CHILDREN's rights campaigner Christina Noble has spoken of her horror at being held at knifepoint during a burglary in her own home. 

Ms Noble, the founder and driving force behind the Christina Noble Foundation, spoke of her recent terrifying ordeal on The Pat Kenny Show on Newstalk.

Describing the incident, Ms Noble said: "I am in the home I value and love - the home I bought for my family to bring them back together again - and I feel it's so soiled now.

"I was asleep downstairs because I saved an orphan cat who was in a terrible state, he had been beaten and has a bad bladder, so I slept on the settee so I could let him in and out when he wanted to.

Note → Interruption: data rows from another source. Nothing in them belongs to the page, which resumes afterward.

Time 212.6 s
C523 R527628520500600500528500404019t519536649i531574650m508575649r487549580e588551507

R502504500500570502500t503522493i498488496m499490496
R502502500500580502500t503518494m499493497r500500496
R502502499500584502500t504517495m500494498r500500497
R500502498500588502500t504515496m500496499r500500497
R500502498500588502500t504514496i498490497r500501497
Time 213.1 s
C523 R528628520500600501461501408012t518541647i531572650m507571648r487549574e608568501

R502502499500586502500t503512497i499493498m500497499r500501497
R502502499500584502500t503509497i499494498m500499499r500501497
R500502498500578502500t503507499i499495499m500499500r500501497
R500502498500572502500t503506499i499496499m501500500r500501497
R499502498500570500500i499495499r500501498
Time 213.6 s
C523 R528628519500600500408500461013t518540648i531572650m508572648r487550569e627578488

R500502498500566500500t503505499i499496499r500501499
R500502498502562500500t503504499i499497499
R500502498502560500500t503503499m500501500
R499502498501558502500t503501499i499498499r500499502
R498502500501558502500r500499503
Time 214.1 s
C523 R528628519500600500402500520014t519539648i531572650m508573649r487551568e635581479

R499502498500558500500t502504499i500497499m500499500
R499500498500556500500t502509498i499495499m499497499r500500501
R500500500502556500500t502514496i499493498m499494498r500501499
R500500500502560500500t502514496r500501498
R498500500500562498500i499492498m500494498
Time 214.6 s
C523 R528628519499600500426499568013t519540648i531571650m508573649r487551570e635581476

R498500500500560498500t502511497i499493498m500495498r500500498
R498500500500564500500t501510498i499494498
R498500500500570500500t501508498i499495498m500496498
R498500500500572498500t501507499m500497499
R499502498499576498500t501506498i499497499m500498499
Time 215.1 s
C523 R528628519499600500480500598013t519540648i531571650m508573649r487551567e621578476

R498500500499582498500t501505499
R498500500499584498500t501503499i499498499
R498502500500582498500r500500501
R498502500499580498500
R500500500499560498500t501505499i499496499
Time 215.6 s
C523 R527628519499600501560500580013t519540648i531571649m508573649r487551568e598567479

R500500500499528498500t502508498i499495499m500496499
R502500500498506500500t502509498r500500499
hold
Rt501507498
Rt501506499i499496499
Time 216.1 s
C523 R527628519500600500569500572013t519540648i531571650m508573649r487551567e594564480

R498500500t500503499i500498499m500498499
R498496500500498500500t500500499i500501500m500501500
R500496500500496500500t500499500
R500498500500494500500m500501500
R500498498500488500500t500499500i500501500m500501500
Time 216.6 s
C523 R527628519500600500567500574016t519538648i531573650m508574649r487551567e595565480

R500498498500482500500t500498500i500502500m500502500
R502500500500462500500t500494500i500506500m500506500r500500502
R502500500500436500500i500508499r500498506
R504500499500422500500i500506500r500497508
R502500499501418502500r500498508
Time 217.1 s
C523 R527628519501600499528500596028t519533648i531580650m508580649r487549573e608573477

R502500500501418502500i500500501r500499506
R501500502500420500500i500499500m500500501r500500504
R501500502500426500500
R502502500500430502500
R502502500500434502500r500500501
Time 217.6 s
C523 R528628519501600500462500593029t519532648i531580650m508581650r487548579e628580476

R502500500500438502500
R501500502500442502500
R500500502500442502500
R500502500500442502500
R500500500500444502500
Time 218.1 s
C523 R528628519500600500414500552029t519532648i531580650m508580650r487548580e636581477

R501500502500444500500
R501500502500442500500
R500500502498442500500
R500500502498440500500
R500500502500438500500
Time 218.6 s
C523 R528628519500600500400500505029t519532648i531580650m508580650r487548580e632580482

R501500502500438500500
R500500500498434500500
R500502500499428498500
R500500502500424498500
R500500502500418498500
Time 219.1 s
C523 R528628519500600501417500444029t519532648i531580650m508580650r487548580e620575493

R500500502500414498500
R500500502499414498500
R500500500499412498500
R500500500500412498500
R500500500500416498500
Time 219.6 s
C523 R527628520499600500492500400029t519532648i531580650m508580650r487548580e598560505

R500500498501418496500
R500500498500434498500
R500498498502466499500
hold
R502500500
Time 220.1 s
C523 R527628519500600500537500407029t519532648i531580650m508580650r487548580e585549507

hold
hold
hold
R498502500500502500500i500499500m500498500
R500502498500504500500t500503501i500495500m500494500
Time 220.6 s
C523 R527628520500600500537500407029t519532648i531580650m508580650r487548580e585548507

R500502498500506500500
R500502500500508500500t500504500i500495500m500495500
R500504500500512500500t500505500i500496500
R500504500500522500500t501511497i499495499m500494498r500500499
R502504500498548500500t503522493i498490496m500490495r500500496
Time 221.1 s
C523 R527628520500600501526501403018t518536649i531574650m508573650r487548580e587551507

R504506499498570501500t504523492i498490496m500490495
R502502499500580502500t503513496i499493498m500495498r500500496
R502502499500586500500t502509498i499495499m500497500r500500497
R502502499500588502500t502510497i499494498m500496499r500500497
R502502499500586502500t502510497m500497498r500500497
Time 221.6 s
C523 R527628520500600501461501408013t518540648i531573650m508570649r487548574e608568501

"It was around 3.48am and there was something tipping my arm. I turned around, and he took the knife he had in his hand and put over my throat and started screaming, 'Give me the money, give me the money.'

Ms Noble said the man was around 5'6'', wearing black trousers, gloves and a green khaki parka with fur around the hood, and had a Dublin accent with 'a drawl.'

"He was constantly lunging at me with the knife, shouting 'Give me the f-ing money, I'm going to kill you - do you understand that?'" she said.

Ms Noble said she went very calm, and told him she didn't have any money, before reaching for her panic button when he wasn't looking.

"I took it and pressed the button and the alarm went off. With that, he yelled something vicious at me then took my keys and my phone, and took my car.

"He was here 12 minutes, but that could be 12 hours when someone has a knife on you."

The 73-year-old Dublin native said that while the gardaí have issued an alert across Ireland for her stolen car, she is "so angry" that this man came into her home.

"I'm very angry that he desecrated my home. I want people to know that there's a man going around do this. People should know, to be more vigilant for themselves."

Ms Noble has previously spoken openly about her time in a children's orphanage in Dublin before escaping to live rough in the city, being the victim of a gang rape and giving birth to a baby son who was then taken away from her.

She has also spoken of domestic abuse she suffered while raising three children in Britain before moving back to Ireland.

She then visited children in Vietnam suffering the fallout of the Vietnam war - in turn setting up her foundation, which included providing emergency health clinics, schools, shelters for homeless boys, childcare centres, soccer teams and a vocational hairdressing school and salon.

Ms Noble was awarded an OBE in 2003.